Graph The Equation $y=-\frac{1}{2} X+7$.Select Points On The Graph To Indicate Where The Line Passes Through.

Introduction

Graphing linear equations is a fundamental concept in mathematics that helps us visualize the relationship between two variables. In this article, we will focus on graphing the equation $y=-\frac{1}{2} x+7$. We will explore the steps involved in graphing this equation and select points on the graph to indicate where the line passes through.

Understanding the Equation

The given equation is in the slope-intercept form, which is $y=mx+b$, where $m$ is the slope and $b$ is the y-intercept. In this case, the slope is $-\frac{1}{2}$ and the y-intercept is $7$. The slope represents the rate of change of the line, and the y-intercept represents the point where the line intersects the y-axis.

Graphing the Equation

To graph the equation, we need to find two points on the line. We can do this by substituting different values of $x$ into the equation and solving for $y$. Let's start by finding the y-intercept, which is the point where $x=0$. Substituting $x=0$ into the equation, we get:

$$y=-\frac{1}{2}(0)+7=7$$

So, the y-intercept is $(0,7)$. This means that the line passes through the point $(0,7)$.

Next, let's find another point on the line. We can do this by substituting a value of $x$ into the equation and solving for $y$. Let's choose $x=4$. Substituting $x=4$ into the equation, we get:

$$y=-\frac{1}{2}(4)+7=6$$

So, the point $(4,6)$ is also on the line.

Plotting the Points

Now that we have two points on the line, we can plot them on a coordinate plane. The x-axis represents the horizontal axis, and the y-axis represents the vertical axis. We can plot the points $(0,7)$ and $(4,6)$ on the coordinate plane.

Drawing the Line

Once we have plotted the two points, we can draw a line through them to represent the graph of the equation. The line should be a straight line that passes through the two points.

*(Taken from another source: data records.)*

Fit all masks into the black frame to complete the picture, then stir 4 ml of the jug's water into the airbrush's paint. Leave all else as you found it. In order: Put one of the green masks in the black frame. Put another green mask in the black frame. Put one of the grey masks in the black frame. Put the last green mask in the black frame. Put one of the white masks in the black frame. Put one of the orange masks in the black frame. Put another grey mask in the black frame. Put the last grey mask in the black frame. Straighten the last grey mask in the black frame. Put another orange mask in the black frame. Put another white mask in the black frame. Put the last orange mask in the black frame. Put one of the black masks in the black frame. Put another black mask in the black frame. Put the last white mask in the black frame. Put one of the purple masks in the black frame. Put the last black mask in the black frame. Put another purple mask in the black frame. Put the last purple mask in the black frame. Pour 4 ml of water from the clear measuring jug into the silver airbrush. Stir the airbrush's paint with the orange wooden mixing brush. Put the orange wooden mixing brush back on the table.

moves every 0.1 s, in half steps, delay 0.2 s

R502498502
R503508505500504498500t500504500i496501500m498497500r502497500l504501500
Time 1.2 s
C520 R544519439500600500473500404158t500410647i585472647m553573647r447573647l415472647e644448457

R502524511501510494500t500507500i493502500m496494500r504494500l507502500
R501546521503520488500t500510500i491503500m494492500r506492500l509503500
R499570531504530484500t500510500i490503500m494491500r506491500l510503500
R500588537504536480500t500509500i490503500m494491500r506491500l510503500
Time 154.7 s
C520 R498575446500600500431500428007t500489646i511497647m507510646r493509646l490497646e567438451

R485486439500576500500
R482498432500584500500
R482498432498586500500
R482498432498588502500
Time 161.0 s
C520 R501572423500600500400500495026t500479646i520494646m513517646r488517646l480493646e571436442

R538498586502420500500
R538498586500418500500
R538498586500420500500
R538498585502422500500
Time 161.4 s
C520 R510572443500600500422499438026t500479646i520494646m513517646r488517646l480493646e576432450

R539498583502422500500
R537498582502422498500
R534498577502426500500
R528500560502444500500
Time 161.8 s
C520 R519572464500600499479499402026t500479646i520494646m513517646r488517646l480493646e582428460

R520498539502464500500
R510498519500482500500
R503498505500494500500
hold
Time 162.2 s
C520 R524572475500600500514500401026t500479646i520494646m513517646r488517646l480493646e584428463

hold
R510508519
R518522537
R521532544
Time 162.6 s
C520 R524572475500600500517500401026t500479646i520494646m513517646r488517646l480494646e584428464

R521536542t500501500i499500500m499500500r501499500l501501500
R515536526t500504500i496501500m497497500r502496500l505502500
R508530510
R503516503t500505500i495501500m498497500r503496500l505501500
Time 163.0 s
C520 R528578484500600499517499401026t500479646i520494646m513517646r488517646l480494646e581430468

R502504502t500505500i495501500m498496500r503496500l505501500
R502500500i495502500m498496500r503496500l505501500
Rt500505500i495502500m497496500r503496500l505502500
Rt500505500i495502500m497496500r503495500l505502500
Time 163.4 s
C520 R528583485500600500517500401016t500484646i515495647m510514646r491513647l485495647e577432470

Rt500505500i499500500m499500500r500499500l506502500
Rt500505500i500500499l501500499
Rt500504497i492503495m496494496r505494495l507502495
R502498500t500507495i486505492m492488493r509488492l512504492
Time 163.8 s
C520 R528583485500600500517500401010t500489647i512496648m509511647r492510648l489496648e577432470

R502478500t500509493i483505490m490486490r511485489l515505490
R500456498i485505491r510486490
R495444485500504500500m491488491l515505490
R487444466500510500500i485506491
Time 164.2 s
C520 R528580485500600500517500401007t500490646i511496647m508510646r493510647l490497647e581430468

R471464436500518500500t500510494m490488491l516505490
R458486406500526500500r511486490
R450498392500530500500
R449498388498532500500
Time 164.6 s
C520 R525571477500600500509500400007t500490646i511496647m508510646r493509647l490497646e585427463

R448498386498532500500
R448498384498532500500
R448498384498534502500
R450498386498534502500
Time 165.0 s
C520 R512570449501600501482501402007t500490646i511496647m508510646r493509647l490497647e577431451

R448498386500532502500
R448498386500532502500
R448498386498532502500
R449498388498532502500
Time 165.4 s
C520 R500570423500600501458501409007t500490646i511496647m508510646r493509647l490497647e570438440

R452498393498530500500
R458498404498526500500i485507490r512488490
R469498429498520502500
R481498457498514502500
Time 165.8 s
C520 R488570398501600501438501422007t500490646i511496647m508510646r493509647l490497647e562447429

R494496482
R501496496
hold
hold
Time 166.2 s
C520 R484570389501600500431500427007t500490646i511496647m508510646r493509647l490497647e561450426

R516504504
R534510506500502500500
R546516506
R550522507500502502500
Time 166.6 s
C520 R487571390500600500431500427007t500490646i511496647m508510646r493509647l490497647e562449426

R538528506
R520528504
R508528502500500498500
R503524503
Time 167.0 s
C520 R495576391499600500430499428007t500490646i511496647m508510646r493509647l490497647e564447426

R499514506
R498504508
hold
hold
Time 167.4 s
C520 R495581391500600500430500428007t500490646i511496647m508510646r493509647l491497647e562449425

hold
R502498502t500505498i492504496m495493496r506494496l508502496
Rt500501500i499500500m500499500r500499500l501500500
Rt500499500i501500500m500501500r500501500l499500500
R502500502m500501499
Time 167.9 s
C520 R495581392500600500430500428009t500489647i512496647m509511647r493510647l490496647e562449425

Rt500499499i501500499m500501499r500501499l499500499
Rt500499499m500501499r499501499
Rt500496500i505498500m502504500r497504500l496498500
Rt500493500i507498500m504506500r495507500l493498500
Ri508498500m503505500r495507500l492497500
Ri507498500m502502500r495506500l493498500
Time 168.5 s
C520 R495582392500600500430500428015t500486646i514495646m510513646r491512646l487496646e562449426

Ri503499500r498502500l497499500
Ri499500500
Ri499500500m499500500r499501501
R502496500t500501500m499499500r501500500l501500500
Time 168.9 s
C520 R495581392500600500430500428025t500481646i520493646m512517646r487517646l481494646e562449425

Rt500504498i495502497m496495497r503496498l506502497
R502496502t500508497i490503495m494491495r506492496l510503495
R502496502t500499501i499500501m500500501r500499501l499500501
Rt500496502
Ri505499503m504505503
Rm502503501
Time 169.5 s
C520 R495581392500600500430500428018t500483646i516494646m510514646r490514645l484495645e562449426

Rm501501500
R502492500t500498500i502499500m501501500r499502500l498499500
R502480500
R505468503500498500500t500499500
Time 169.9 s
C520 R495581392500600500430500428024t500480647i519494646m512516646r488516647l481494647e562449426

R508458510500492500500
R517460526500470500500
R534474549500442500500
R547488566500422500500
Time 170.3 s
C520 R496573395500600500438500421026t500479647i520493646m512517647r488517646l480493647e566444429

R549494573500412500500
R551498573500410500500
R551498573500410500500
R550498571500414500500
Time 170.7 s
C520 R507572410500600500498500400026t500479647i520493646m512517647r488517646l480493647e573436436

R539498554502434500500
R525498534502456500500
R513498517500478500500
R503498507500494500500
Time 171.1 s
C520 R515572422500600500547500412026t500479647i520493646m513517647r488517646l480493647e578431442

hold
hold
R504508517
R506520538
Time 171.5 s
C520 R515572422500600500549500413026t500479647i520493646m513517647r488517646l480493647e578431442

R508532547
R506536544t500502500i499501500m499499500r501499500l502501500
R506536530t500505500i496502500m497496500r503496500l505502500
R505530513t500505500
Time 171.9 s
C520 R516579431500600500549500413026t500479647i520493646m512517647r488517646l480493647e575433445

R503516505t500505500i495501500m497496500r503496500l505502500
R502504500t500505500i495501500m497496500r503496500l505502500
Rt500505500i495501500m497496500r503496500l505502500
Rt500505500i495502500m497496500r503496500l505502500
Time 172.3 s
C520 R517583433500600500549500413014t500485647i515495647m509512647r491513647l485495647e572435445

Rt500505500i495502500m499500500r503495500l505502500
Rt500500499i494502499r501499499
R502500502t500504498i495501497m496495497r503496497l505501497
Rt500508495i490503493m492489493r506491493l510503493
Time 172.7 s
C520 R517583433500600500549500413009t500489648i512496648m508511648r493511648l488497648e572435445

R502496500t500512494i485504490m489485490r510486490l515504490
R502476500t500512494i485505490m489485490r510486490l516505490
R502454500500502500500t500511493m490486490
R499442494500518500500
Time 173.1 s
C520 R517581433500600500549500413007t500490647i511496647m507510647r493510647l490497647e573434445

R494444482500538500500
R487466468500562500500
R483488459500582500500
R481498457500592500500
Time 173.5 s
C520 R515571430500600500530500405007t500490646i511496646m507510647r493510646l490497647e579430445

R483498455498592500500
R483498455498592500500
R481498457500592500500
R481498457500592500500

Selecting Points on the Graph

To select points on the graph, we need to find the coordinates of the points where the line passes through. We can do this by substituting different values of $x$ into the equation and solving for $y$. Let's choose some values of $x$ and find the corresponding values of $y$.

We can plot these points on the coordinate plane and draw a line through them to represent the graph of the equation.

Conclusion

Introduction

Graphing linear equations is a fundamental concept in mathematics that helps us visualize the relationship between two variables. In our previous article, we graphed the equation $y=-\frac{1}{2} x+7$ and selected points on the graph to indicate where the line passes through. In this article, we will answer some frequently asked questions about graphing linear equations.

Q&A

Q: What is the slope-intercept form of a linear equation?

A: The slope-intercept form of a linear equation is $y=mx+b$, where $m$ is the slope and $b$ is the y-intercept.

Q: What is the slope of a linear equation?

A: The slope of a linear equation is the rate of change of the line. It represents how much the line rises or falls as we move along the x-axis.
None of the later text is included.